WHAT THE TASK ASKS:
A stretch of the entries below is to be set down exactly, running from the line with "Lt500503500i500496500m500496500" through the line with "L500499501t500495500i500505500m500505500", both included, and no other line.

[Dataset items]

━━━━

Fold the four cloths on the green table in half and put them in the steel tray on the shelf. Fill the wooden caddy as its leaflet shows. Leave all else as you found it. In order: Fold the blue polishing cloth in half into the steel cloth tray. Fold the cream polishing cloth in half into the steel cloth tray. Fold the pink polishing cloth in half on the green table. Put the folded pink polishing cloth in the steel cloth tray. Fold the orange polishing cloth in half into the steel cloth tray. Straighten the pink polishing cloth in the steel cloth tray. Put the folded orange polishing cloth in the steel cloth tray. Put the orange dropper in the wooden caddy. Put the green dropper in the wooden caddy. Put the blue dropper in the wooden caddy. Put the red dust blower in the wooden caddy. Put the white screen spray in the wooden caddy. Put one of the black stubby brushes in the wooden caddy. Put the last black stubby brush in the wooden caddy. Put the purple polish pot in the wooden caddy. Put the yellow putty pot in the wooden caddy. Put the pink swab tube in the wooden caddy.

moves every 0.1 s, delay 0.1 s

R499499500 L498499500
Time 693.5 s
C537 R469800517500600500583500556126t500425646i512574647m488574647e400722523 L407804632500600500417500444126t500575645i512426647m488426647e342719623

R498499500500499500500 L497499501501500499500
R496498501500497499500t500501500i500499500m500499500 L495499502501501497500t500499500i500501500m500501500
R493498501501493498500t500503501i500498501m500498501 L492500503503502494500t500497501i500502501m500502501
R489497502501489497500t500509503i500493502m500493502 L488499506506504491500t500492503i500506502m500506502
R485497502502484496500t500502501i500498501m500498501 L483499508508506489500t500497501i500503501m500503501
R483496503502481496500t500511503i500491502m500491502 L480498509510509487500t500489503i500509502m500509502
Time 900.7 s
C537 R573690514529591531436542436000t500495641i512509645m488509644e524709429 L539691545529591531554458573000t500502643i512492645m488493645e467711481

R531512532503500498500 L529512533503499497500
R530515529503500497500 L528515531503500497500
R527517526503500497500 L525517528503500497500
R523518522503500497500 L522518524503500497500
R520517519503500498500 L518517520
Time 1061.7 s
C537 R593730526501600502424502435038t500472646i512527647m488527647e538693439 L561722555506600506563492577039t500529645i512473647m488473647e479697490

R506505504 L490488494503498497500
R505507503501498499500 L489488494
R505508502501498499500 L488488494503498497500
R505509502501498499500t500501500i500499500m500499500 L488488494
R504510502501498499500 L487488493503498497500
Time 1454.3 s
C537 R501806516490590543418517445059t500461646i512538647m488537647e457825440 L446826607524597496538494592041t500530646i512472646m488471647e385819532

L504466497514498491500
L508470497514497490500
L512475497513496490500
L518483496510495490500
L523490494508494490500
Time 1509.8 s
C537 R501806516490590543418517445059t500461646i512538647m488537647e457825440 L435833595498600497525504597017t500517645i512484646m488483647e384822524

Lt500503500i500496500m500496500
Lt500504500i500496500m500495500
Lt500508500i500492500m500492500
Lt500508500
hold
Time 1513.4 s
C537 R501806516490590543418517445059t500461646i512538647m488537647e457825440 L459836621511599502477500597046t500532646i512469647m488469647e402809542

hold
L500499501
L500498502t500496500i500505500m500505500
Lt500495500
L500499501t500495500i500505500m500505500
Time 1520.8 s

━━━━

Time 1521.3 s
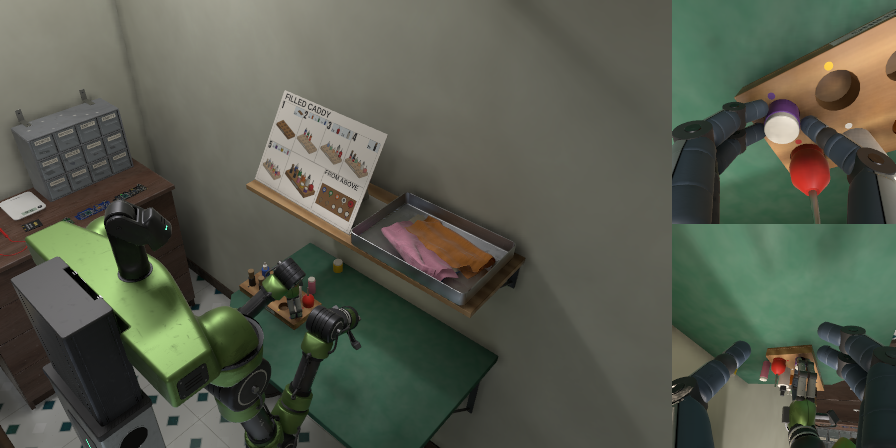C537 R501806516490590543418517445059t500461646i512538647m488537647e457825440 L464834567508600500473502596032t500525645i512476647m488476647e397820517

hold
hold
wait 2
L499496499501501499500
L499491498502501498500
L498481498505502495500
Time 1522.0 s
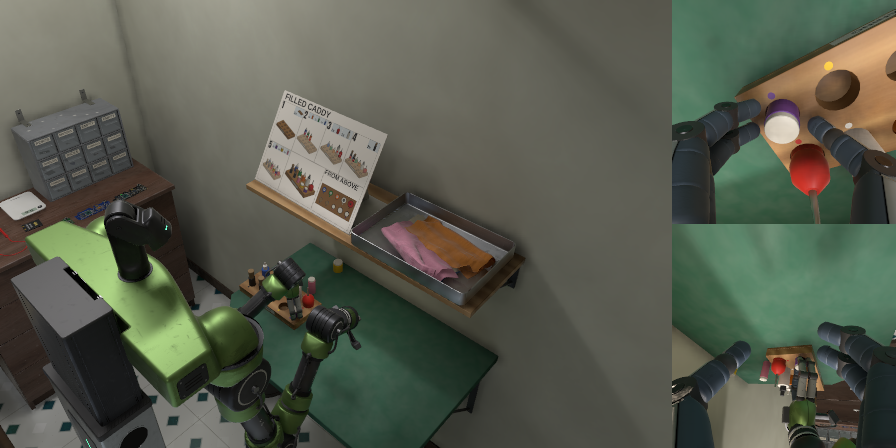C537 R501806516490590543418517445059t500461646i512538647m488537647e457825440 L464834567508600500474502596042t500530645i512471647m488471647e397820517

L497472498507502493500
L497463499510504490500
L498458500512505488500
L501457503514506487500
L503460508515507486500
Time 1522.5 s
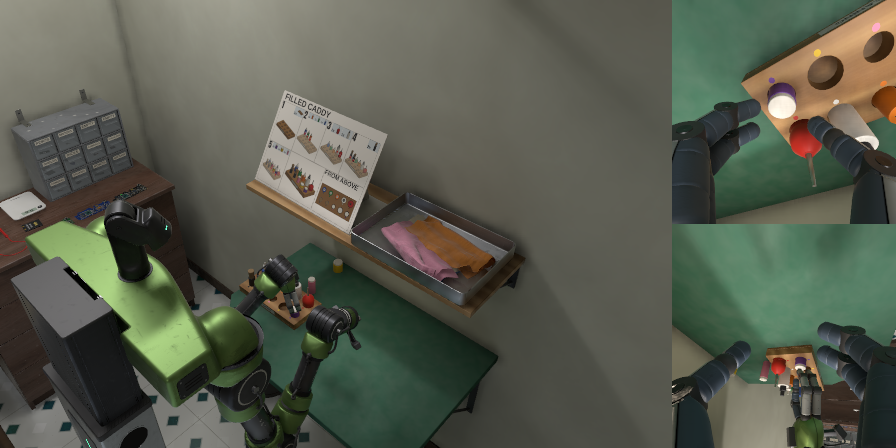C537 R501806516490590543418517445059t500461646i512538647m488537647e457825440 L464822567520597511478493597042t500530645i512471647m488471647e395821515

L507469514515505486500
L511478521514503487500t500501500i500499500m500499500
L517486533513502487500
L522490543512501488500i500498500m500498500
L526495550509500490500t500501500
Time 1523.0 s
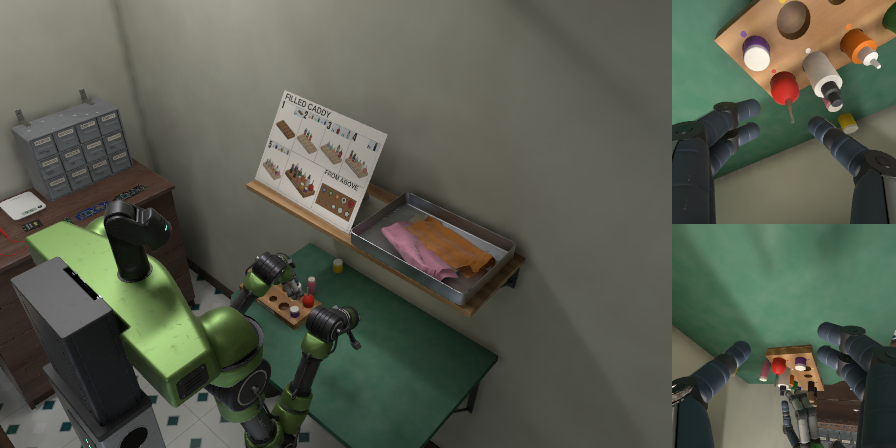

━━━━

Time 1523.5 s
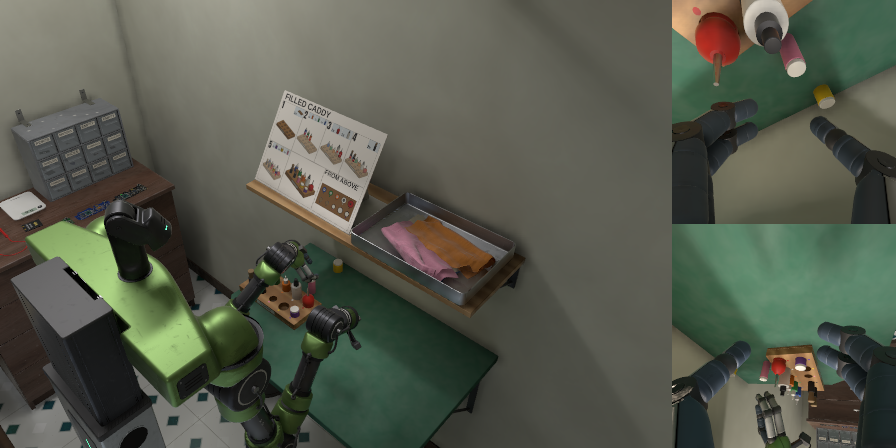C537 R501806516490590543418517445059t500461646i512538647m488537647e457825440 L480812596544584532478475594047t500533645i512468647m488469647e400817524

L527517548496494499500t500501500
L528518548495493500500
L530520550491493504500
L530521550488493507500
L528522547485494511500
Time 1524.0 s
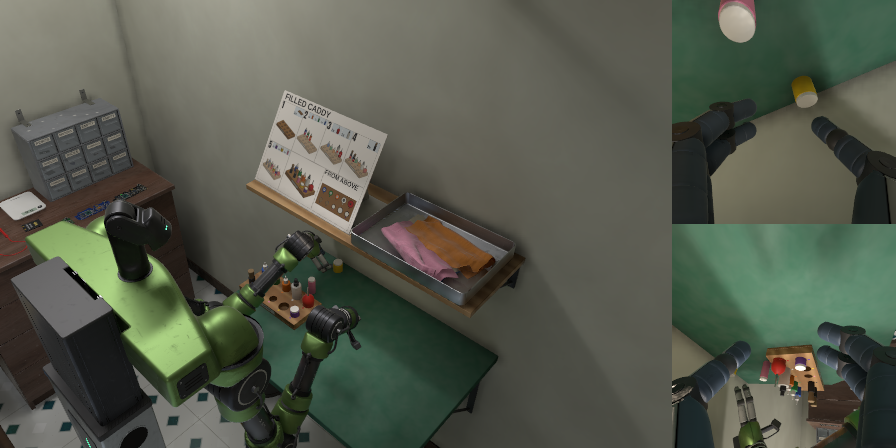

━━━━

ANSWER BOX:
Lt500503500i500496500m500496500
Lt500504500i500496500m500495500
Lt500508500i500492500m500492500
Lt500508500
hold
Time 1513.4 s
C537 R501806516490590543418517445059t500461646i512538647m488537647e457825440 L459836621511599502477500597046t500532646i512469647m488469647e402809542

hold
L500499501
L500498502t500496500i500505500m500505500
Lt500495500
L500499501t500495500i500505500m500505500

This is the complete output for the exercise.